Although simple carbonyl derivatives are not attacked in the a-position under radical bromination conditions, substitution by electron-donating groups stabilizes the radical intermediates by the capto-dative effect25 and thus facilitates the substitution reaction which has been applied to a number of useful synthetic strategies.
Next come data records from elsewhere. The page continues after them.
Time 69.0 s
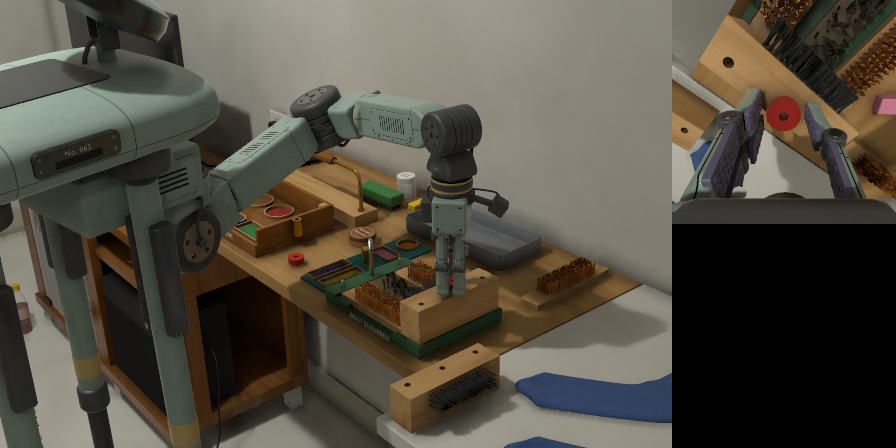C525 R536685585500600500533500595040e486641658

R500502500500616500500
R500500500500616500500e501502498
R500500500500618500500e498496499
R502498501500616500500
Protected glycine derivatives are easily brominated by NBS and benzoyl peroxide in CHCl3 or CCl4 at reflux to afford the corresponding a-bromoglycine derivatives.26 These compounds are stable precursors of N-acyliminoacetates, which may be alkylated by silyl enol ethers in the presence of Lewis acids, organometallic reagents, and other nucleophiles to afford novel a-amino acids (eq 16).27 Diketopiperazines and related heterocycles are also substituted in good yields (eq 17).28 Furthermore, in contrast to aldehydes which undergo abstraction of the aldehydic hydrogen (see below), O-trimethylsilylaldoximes are readily brominated at the a-position under radical bromination conditions and can be converted to substituted nitrile oxides (O-trimethylsilylketoximes react similarly).29

The use of NBS in the presence of catalytic Hydrogen Bromide has proven to be more convenient than Br2 for the conversion of acid chlorides to a-bromo acid chlorides.30 The reaction of the corresponding enolates, enol ethers, or enol acetates with NBS (and other halogenating agents) offers considerable advantages over direct acid-catalyzed halogenation of ketones and esters.31 Although both reagents may afford the a-brominated products in high yields, NBS is more compatible than is bromine with sensitive functional groups and has been used in the asymmetric synthesis of a-amino acids.32 The bromination of cyanoacetic acid proceeds rapidly with NBS to afford dibromoacetonitrile33 and, similarly, b-keto esters, b-diketones, and b-sulfonyl ketones may be reacted with NBS in the presence of base to afford the products of bromination and in situ deacylation (see N-Chlorosuccinimide).34 (5E)-Bromovinyluridine derivatives are readily prepared by bromodecarboxylation of the corresponding a,b-unsaturated acids with NBS (eq 18).35

Reaction with Vinylic and Alkynic Derivatives.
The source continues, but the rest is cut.